Archive for May, 2011

Children and teens with special needs are the most vulnerable students in our provincial public school systems. Thirty years ago such students were routinely labelled “odd,” “hyperactive,” “slow,” “unmanageable,” or “mentally handicapped.” Public schools embraced progressive educational philosophy and specal needs children were either left to fend for themselves or simply pushed along from grade-to-grade. Segregated classes were more common and that stigma of being “Special Ed” could last a lifetime. With educational research on learning difficulties in its infancy, special needs children remained “outliers” in the ‘one-size-fits-all’ school system.

Today Special Education has emerged as a priority and a whole system of services has grown up in that domain. Sincere, committed advocates for special needs kids have succeeded in carving out a place for Special Education in the modern bureaucratic education state. It’s an exceedingly complex system with a formidable educational bureaucracy, supported by the Education Act and its regulations. With its own, administrative stucture, rules, and language, it’s so complex that parents and families feel, at times, like they are confronting the New Byzantium, a maze of extremely complicated rules next to impossible to fathom let alone navigate.

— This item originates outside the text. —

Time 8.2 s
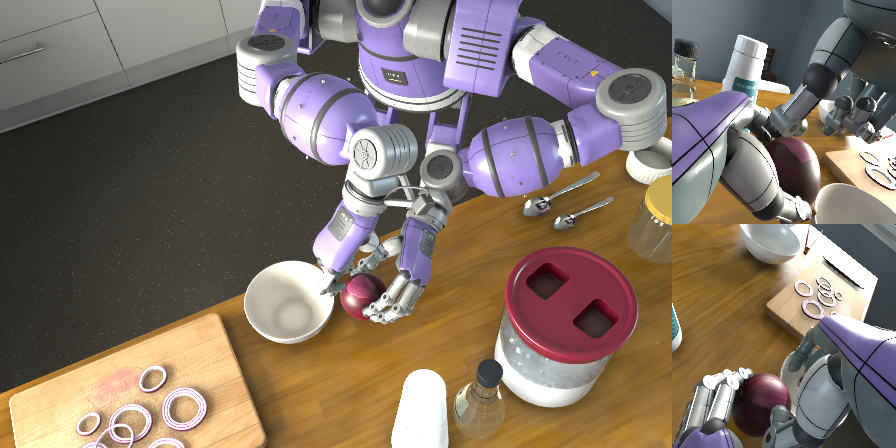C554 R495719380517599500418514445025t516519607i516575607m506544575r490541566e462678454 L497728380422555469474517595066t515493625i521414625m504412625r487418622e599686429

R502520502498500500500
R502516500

On May 12, 2011, the reality of the new Special Education system hit me while attending a workshop with a rather ironic title, “Navigating the School System.” The Workshop Leader was Dr. Joan Backman, a highly respected Halifax neuropsychologist and pioneer in the Nova Scotia learning disabilities awareness movement. Indeed, Dr. Backman’s review of special education services in the 1990s is widely credited with establishing the system that province has today.

Dr. Backman’s presentation came a week after Dr. Ben Levin’s controversial Nova Scotia Education Review (May 5, 2011) calling for a review of the province’s special education services. Reducing “student failure” was identified as the system’s top priority in the years ahead. “Special education,” Levin wrote, ” is consuming a larger and larger share of education expenditures around the world.” THat led him to make a startling statement: “An education system that was able to reduce the number of children requiring special education services would improve efficiency significantly.”

Coming from an educational progressive and a life-long NDPer, the Levin report was a shocker. While recognizing the tremendous importance of providing special education services, he went on to question the current delivery model in Nova Scotia. “More and more children are being referred to special education and there seems no end to this increase.” Since 2001, he pointed out that student enrolment in special education had grown at 3-4 % per year while overall student numbers declined by 2-3 % a year. He reported that the number of students on IPPs had doubled in ten years and that some 15 % of all students now required some form of special education services.

Dr. Levin found it amazing that a system with only 127,500 students and 9,900 teachers now employed 2,000 Teaching Assistants. That led him to question the whole identification and placement process in Nova Scotia schools. And, since research had shown that TAs had little on no benefit in improving student outcomes, he recommened that Nova Scotia reduce gradually the number of education assistants, placing more students in the care of regular classroom teachers.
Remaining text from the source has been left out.